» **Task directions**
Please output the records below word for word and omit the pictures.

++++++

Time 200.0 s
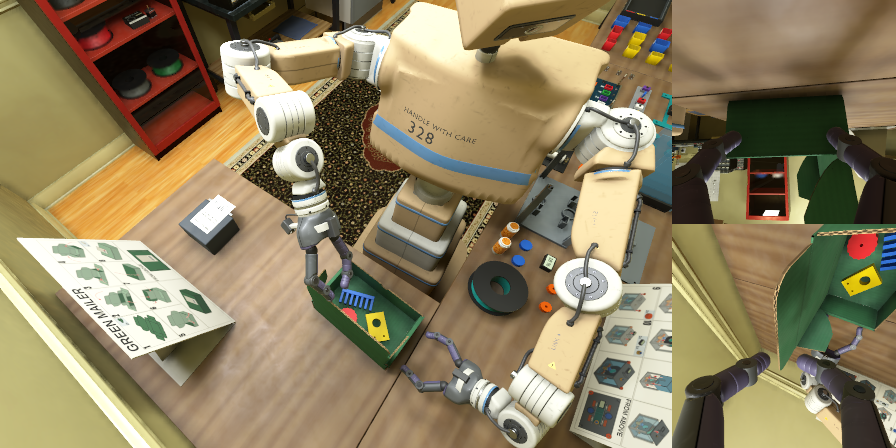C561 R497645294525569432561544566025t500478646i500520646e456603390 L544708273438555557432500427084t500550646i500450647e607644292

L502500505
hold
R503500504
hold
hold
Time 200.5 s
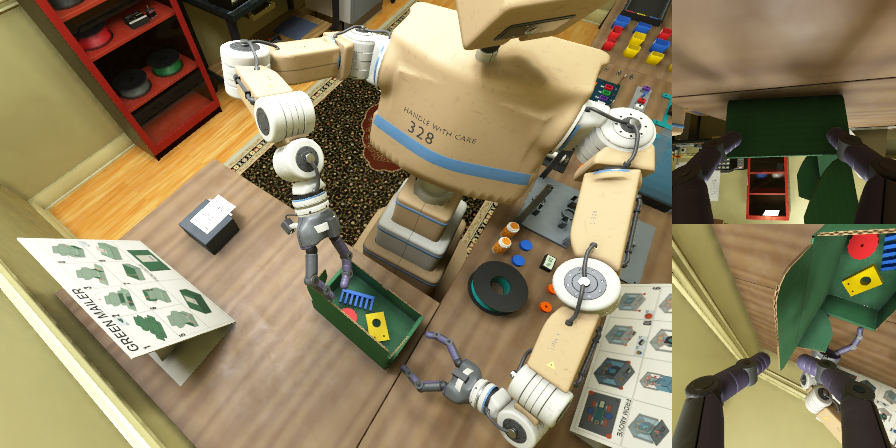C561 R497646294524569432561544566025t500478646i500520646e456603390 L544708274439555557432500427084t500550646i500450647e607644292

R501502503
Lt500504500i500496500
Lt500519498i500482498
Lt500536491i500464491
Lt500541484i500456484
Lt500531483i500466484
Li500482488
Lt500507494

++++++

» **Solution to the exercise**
Time 200.0 s
C561 R497645294525569432561544566025t500478646i500520646e456603390 L544708273438555557432500427084t500550646i500450647e607644292

L502500505
hold
R503500504
hold
hold
Time 200.5 s
C561 R497646294524569432561544566025t500478646i500520646e456603390 L544708274439555557432500427084t500550646i500450647e607644292

R501502503
Lt500504500i500496500
Lt500519498i500482498
Lt500536491i500464491
Lt500541484i500456484
Lt500531483i500466484
Li500482488
Lt500507494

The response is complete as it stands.